尘埃落定;普遍性;人性;生命价值;历史反思
当代作家阿来的第一部长篇小说《尘埃落定》于2000年获得第五届茅盾文学奖,阿来由此成为该奖项有史以来最年轻的得奖者及首位得奖藏族作家,这在当时引起学界的广泛关注。十余年的研究,关于《尘埃落定》的研究逐步走向系统和深入,从研究的成果来看,不乏一定的深度,取得了一些成绩,但由于研究者太过关注作家的族别身份,而忽视了作为中国作家和世界作家的阿来,研究步入局限。《尘埃落定》的成功,不仅仅是因为它描写的藏族独特的地域文化风貌,更多的是因为这种独特背后蕴含的普遍的情感和价值观。在谈到关于《尘埃落定》的创作时,他说“文学从来就是这样——用特殊来表达普遍,讲的是一个人的命运,但往往映射的是一大群人的命运”。[1]阿来想要强调的是,作家在书写时,应该忘掉自己的身份,不局限于本民族的狭隘视角,要站在整个人类文明的高度,表现一个时代人类共同关注的问题,构建世界沟通和理解的桥梁。这种通过特殊来反应普遍的书写正是阿来的小说执着追求和魅力所在。本文通过分析傻子的情感和命运,解读小说背后丰富的文化意蕴及其普遍性,从“普遍的人性指向”、“普遍的人类关切”和“普遍的历史感”三个方面探寻阿来在小说中传达的对人性缺陷的批判、对生命价值的关怀,以及对社会历史的独特思考。
1 普遍的人性指向
文学是人学,文学作品反映着作家对人性和对社会的理解。阿来曾经明确表明他的文学理想:“真正的文学是人类普遍精神生存状态缺陷的检讨”[2],《尘埃落定》则是这一文学理想的伟大实践。作者将其对普遍人性的至诚关怀和思考投注于傻子二少爷这一复杂的人物身上,通过傻子与周围人物和环境的对比,揭露了土司制度下的人性沉沦,表达了对人性丑恶的批判以及对美好人性的期望。

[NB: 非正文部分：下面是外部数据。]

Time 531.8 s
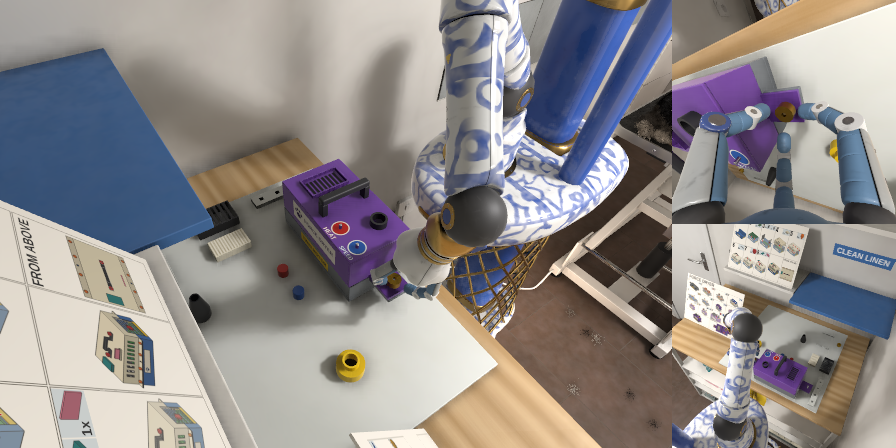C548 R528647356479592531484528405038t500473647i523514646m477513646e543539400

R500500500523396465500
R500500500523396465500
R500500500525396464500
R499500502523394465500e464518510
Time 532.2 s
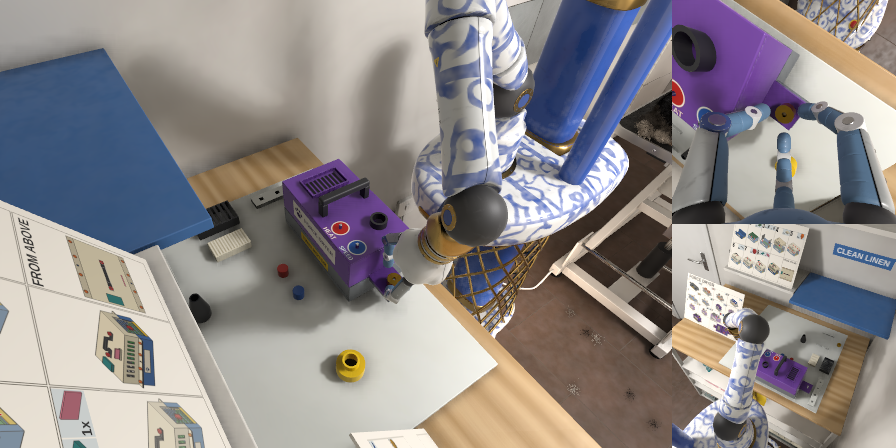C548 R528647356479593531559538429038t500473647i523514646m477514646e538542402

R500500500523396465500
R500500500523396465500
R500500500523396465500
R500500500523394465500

《尘埃落定》里的人性是丰富而复杂的,这里有以傻子为代表的人性的真善美,也同时存在贪婪欲望、病态性爱、残忍暴力等人性丑恶的一面。麦其土司是康巴藏族的土司之王,拥有着至高无上的权力,在这种权力的驱使下,人性被扭曲。麦其土司为巩固权力,杀害无辜,提防儿子;兄弟间为争夺继承之位反目成仇;茸贡女土司以女儿的美色谋取私利……在权力的诱惑下,他们丧失了人性的良知,变得贪婪残忍。除了贪恋权力,小说中充斥着了病态的性爱描写,乱伦、嫖妓、梅毒等字眼映照出人性的沉沦。此外,土司阶层酷爱暴力,如土司太太鞭打小奴隶们,翁波意西被割舌头等等,把人暴戾的本性暴露无遗,体现了阿来对暴力的批判和控诉。另一方面,与人性的丑恶对照,傻子二少爷身上的人性之光熠熠生辉。傻子追求简单朴素的情感,他不用等级观念来压迫下人,他体恤下层民众,在各土司争相种植罂粟而导致粮食匮乏时,傻子开仓济民,受到人们的拥护和爱戴。他对爱情很忠诚,尽管遭受妻子塔娜的两次背叛,心中有不尽的失落与痛苦,当两人再见面,塔娜容颜俱损,他依旧保护她珍惜她,对她不离不弃。他没有太多的欲求,过得轻松快乐。傻子犹如一面明镜,他的一切言行举止与小说中的其他人物对比,凸显了人性的丑恶,体现了阿来对人性的批判。在哀叹和批判人性沉沦的同时,阿来透过傻子这一形象表达了对人性返璞归真、对美好人性的期望。正如小说中写到“凡是有东西腐烂的地方都会有新的东西生长”,透过傻子的人生,读者得以发现那些被遗忘的人性美。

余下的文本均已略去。